Mathematically, time is a vector

Hmm, so time IS a vector. But what happens when we multiply time with a vector quantity like velocity? Will it be a cross or dot? (cross maybe? because displacement is a vector...) And what will be the angle between? I am confused.

 

[hilbert2]

You can calculate the cross product only for two 3-dimensional vectors and the dot product is defined for two vectors of same dimensionality. Multiplying with a 1D vector (like time) is called scalar multiplication.

 

[Amio]

Multiplying with a 1D vector (like time) is called scalar multiplication.

If we multiply velocity with time, we get displacement.

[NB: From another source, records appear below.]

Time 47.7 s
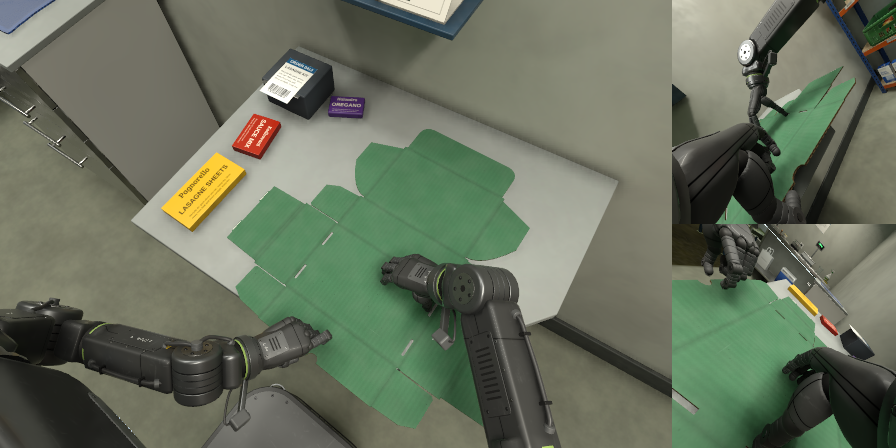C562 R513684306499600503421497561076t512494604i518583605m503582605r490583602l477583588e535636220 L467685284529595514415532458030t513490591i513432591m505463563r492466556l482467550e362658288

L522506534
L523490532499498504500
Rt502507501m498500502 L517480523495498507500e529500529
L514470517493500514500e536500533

How can we multiply two vector and get a vector? (I thought it is possible only under cross multiplication, but you reminded me that cross multiplication is only for 3D.) So how do we multiply the 'vector' time with any other vector?
Sorry if I am missing something.

 

[ModusPwnd]

Time is not a vector, not in the basic physics sense. It is a component of the 4-vector space-time, but that is not what you asked about. The fact that time can be positive or negative does not make it a vector.

 

[Dale]

Ok I am not serious here. I was just wondering - as for us, time always moves forward; doesn't that mean time have a direction? So why not call it a vector? :-)

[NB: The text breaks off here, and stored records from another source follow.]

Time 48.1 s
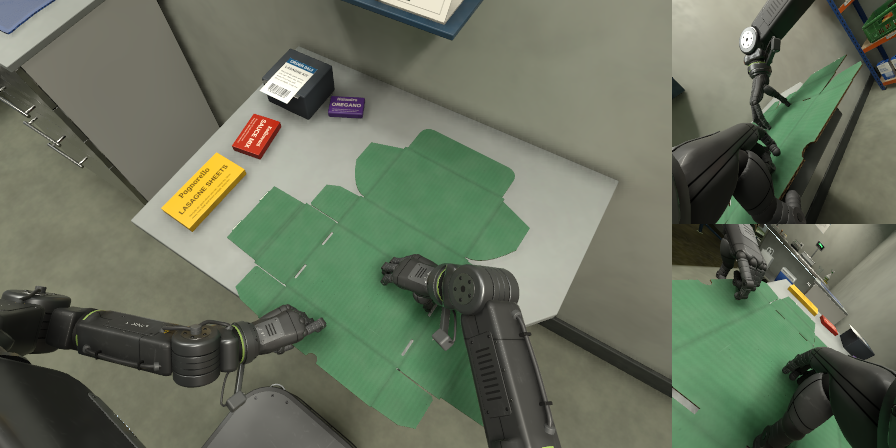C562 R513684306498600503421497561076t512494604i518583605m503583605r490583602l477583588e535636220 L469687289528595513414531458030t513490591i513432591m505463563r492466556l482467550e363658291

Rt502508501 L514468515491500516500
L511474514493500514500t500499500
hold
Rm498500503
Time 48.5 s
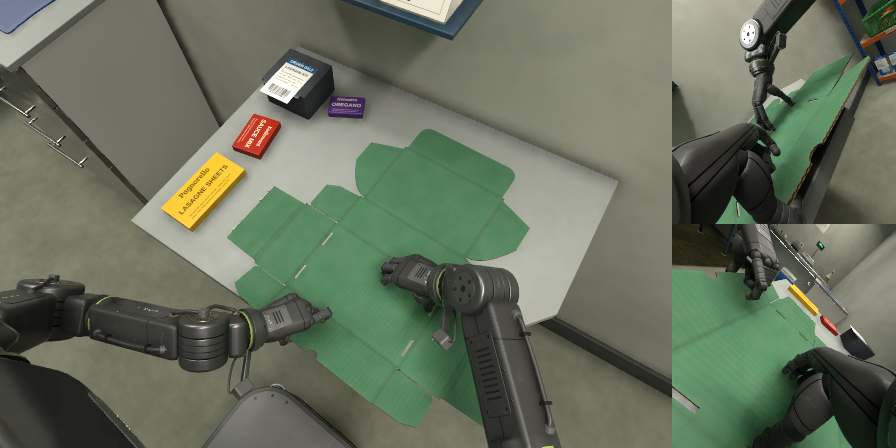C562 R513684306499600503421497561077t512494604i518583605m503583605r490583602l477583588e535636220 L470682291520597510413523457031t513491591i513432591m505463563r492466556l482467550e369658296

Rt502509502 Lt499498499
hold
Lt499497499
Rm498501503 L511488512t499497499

Do you think there is a difference between a 1D vector and a scalar? If so, what is the difference? If not, why bother?

 

[Amio]

Do you think there is a difference between a 1D vector and a scalar? If so, what is the difference? If not, why bother?

I am beginner intro physics student. So I might be lacking in concept. That said; when we study 1D kinematics don't we consider 1D quantity like 1D velocity. 1D acceleration as vectors?

 

[D H]

Mathematically, time is a vector (it can go forwards and backwards).

Mathematically, time is a scalar. Scalars can go forwards and backwards. Since a 1D vector is equivalent to a scalar, one could also say that time is a vector. That's a bit tautological, though.

That's not what I think the OP was asking. I suspect it was more along the lines of "can time be multidimensional?"

 

[Amio]

a 1D vector is equivalent to a scalar

Sorry, but I don't understand this. For example: the unit vector along x-axis is a 1D vector. Did you mean to say that its actually a scalar? And also,

when we study 1D kinematics don't we consider 1D quantity like 1D velocity. 1D acceleration as vectors?

 

[quantumnick]

The important fact to learn is that scalarity, vectoriality and, more general, tensoriality of a physical quantity isn't a property of quantity itself but it has to be defined with the respect of what transformation we are acting, e. g. Velocity is a vector with the respect of rotation ( that is a particular kind of transformation) or mass of particle is scalar with the respect of rotations but also with the respect of Lorentz trasformations, and so on. They are very important topics for example for quantum field theory, Standard model of particle, and other subject. To learn more you can read about this on any book of Group Theory and Their Representation especially if they are written for physicists!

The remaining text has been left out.